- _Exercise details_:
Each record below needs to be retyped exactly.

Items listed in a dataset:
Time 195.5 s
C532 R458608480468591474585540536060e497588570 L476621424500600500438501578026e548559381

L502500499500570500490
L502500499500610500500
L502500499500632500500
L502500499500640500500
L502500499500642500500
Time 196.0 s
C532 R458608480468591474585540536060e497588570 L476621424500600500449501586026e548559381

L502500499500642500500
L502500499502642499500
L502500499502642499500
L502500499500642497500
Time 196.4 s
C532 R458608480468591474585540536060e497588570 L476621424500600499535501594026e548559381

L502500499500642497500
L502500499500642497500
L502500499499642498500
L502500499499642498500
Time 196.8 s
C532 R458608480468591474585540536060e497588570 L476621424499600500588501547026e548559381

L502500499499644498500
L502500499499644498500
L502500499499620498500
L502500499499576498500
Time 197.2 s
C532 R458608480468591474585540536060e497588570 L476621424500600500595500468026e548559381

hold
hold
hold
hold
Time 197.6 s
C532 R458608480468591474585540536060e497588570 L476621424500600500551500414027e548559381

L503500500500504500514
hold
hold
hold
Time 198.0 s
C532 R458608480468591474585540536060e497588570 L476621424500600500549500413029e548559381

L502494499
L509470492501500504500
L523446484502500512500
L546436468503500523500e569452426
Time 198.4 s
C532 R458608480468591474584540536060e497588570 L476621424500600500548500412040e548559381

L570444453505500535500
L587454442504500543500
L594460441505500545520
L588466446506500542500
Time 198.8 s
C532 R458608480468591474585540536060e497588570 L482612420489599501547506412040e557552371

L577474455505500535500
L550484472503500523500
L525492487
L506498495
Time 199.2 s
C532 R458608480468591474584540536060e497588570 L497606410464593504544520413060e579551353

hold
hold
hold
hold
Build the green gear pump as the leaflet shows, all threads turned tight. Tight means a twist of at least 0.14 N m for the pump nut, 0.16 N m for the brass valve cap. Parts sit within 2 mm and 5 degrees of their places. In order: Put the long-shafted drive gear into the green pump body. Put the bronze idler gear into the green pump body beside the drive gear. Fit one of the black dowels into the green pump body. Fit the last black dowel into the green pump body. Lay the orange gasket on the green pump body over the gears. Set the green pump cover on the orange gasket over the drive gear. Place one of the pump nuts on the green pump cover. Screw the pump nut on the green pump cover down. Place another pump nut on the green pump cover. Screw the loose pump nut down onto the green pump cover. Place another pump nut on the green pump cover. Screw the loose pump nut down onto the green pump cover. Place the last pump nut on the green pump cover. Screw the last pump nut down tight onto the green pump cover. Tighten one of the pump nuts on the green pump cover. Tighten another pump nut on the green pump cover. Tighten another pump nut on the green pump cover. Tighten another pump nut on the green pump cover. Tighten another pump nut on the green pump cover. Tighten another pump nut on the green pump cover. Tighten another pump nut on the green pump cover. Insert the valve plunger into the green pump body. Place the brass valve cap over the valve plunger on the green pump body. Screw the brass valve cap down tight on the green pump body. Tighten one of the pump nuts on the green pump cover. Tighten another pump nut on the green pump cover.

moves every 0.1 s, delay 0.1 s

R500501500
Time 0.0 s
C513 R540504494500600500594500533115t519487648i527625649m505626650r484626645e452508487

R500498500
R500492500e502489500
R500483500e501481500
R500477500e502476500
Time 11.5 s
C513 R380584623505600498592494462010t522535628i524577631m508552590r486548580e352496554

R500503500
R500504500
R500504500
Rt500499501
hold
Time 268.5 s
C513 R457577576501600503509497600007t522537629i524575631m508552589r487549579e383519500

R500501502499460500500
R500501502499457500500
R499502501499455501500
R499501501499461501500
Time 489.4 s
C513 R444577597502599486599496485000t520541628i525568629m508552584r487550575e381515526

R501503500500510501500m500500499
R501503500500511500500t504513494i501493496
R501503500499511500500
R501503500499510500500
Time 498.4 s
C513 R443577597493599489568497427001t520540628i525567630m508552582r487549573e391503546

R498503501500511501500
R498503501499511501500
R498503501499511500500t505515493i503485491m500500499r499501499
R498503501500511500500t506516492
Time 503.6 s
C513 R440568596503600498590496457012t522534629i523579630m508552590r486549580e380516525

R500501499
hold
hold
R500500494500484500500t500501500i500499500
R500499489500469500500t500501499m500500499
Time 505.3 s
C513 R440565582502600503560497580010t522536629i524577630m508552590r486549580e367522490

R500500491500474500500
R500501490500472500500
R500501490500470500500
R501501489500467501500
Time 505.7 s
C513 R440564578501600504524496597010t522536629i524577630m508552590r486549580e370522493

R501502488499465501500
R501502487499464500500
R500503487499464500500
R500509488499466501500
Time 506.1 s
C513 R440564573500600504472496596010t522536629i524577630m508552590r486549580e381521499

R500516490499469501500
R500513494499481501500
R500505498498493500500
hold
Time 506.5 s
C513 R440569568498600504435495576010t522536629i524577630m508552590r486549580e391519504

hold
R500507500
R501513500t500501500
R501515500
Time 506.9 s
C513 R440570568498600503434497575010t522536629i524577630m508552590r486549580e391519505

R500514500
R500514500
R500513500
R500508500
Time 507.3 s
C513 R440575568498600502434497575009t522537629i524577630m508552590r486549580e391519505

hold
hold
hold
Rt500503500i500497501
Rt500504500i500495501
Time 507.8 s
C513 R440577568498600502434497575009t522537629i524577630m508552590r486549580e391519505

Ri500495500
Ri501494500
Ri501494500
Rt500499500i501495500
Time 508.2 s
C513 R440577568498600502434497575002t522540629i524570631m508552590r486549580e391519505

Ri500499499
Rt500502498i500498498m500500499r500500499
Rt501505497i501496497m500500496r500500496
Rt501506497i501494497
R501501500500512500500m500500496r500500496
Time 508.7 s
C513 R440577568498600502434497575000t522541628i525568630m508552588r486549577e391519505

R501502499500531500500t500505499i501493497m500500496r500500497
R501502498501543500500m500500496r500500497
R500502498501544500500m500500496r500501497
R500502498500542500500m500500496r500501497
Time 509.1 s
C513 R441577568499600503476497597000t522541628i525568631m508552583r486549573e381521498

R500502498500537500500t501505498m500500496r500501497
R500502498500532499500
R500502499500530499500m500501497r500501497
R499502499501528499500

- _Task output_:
Time 195.5 s
C532 R458608480468591474585540536060e497588570 L476621424500600500438501578026e548559381

L502500499500570500490
L502500499500610500500
L502500499500632500500
L502500499500640500500
L502500499500642500500
Time 196.0 s
C532 R458608480468591474585540536060e497588570 L476621424500600500449501586026e548559381

L502500499500642500500
L502500499502642499500
L502500499502642499500
L502500499500642497500
Time 196.4 s
C532 R458608480468591474585540536060e497588570 L476621424500600499535501594026e548559381

L502500499500642497500
L502500499500642497500
L502500499499642498500
L502500499499642498500
Time 196.8 s
C532 R458608480468591474585540536060e497588570 L476621424499600500588501547026e548559381

L502500499499644498500
L502500499499644498500
L502500499499620498500
L502500499499576498500
Time 197.2 s
C532 R458608480468591474585540536060e497588570 L476621424500600500595500468026e548559381

hold
hold
hold
hold
Time 197.6 s
C532 R458608480468591474585540536060e497588570 L476621424500600500551500414027e548559381

L503500500500504500514
hold
hold
hold
Time 198.0 s
C532 R458608480468591474585540536060e497588570 L476621424500600500549500413029e548559381

L502494499
L509470492501500504500
L523446484502500512500
L546436468503500523500e569452426
Time 198.4 s
C532 R458608480468591474584540536060e497588570 L476621424500600500548500412040e548559381

L570444453505500535500
L587454442504500543500
L594460441505500545520
L588466446506500542500
Time 198.8 s
C532 R458608480468591474585540536060e497588570 L482612420489599501547506412040e557552371

L577474455505500535500
L550484472503500523500
L525492487
L506498495
Time 199.2 s
C532 R458608480468591474584540536060e497588570 L497606410464593504544520413060e579551353

hold
hold
hold
hold
Build the green gear pump as the leaflet shows, all threads turned tight. Tight means a twist of at least 0.14 N m for the pump nut, 0.16 N m for the brass valve cap. Parts sit within 2 mm and 5 degrees of their places. In order: Put the long-shafted drive gear into the green pump body. Put the bronze idler gear into the green pump body beside the drive gear. Fit one of the black dowels into the green pump body. Fit the last black dowel into the green pump body. Lay the orange gasket on the green pump body over the gears. Set the green pump cover on the orange gasket over the drive gear. Place one of the pump nuts on the green pump cover. Screw the pump nut on the green pump cover down. Place another pump nut on the green pump cover. Screw the loose pump nut down onto the green pump cover. Place another pump nut on the green pump cover. Screw the loose pump nut down onto the green pump cover. Place the last pump nut on the green pump cover. Screw the last pump nut down tight onto the green pump cover. Tighten one of the pump nuts on the green pump cover. Tighten another pump nut on the green pump cover. Tighten another pump nut on the green pump cover. Tighten another pump nut on the green pump cover. Tighten another pump nut on the green pump cover. Tighten another pump nut on the green pump cover. Tighten another pump nut on the green pump cover. Insert the valve plunger into the green pump body. Place the brass valve cap over the valve plunger on the green pump body. Screw the brass valve cap down tight on the green pump body. Tighten one of the pump nuts on the green pump cover. Tighten another pump nut on the green pump cover.

moves every 0.1 s, delay 0.1 s

R500501500
Time 0.0 s
C513 R540504494500600500594500533115t519487648i527625649m505626650r484626645e452508487

R500498500
R500492500e502489500
R500483500e501481500
R500477500e502476500
Time 11.5 s
C513 R380584623505600498592494462010t522535628i524577631m508552590r486548580e352496554

R500503500
R500504500
R500504500
Rt500499501
hold
Time 268.5 s
C513 R457577576501600503509497600007t522537629i524575631m508552589r487549579e383519500

R500501502499460500500
R500501502499457500500
R499502501499455501500
R499501501499461501500
Time 489.4 s
C513 R444577597502599486599496485000t520541628i525568629m508552584r487550575e381515526

R501503500500510501500m500500499
R501503500500511500500t504513494i501493496
R501503500499511500500
R501503500499510500500
Time 498.4 s
C513 R443577597493599489568497427001t520540628i525567630m508552582r487549573e391503546

R498503501500511501500
R498503501499511501500
R498503501499511500500t505515493i503485491m500500499r499501499
R498503501500511500500t506516492
Time 503.6 s
C513 R440568596503600498590496457012t522534629i523579630m508552590r486549580e380516525

R500501499
hold
hold
R500500494500484500500t500501500i500499500
R500499489500469500500t500501499m500500499
Time 505.3 s
C513 R440565582502600503560497580010t522536629i524577630m508552590r486549580e367522490

R500500491500474500500
R500501490500472500500
R500501490500470500500
R501501489500467501500
Time 505.7 s
C513 R440564578501600504524496597010t522536629i524577630m508552590r486549580e370522493

R501502488499465501500
R501502487499464500500
R500503487499464500500
R500509488499466501500
Time 506.1 s
C513 R440564573500600504472496596010t522536629i524577630m508552590r486549580e381521499

R500516490499469501500
R500513494499481501500
R500505498498493500500
hold
Time 506.5 s
C513 R440569568498600504435495576010t522536629i524577630m508552590r486549580e391519504

hold
R500507500
R501513500t500501500
R501515500
Time 506.9 s
C513 R440570568498600503434497575010t522536629i524577630m508552590r486549580e391519505

R500514500
R500514500
R500513500
R500508500
Time 507.3 s
C513 R440575568498600502434497575009t522537629i524577630m508552590r486549580e391519505

hold
hold
hold
Rt500503500i500497501
Rt500504500i500495501
Time 507.8 s
C513 R440577568498600502434497575009t522537629i524577630m508552590r486549580e391519505

Ri500495500
Ri501494500
Ri501494500
Rt500499500i501495500
Time 508.2 s
C513 R440577568498600502434497575002t522540629i524570631m508552590r486549580e391519505

Ri500499499
Rt500502498i500498498m500500499r500500499
Rt501505497i501496497m500500496r500500496
Rt501506497i501494497
R501501500500512500500m500500496r500500496
Time 508.7 s
C513 R440577568498600502434497575000t522541628i525568630m508552588r486549577e391519505

R501502499500531500500t500505499i501493497m500500496r500500497
R501502498501543500500m500500496r500500497
R500502498501544500500m500500496r500501497
R500502498500542500500m500500496r500501497
Time 509.1 s
C513 R441577568499600503476497597000t522541628i525568631m508552583r486549573e381521498

R500502498500537500500t501505498m500500496r500501497
R500502498500532499500
R500502499500530499500m500501497r500501497
R499502499501528499500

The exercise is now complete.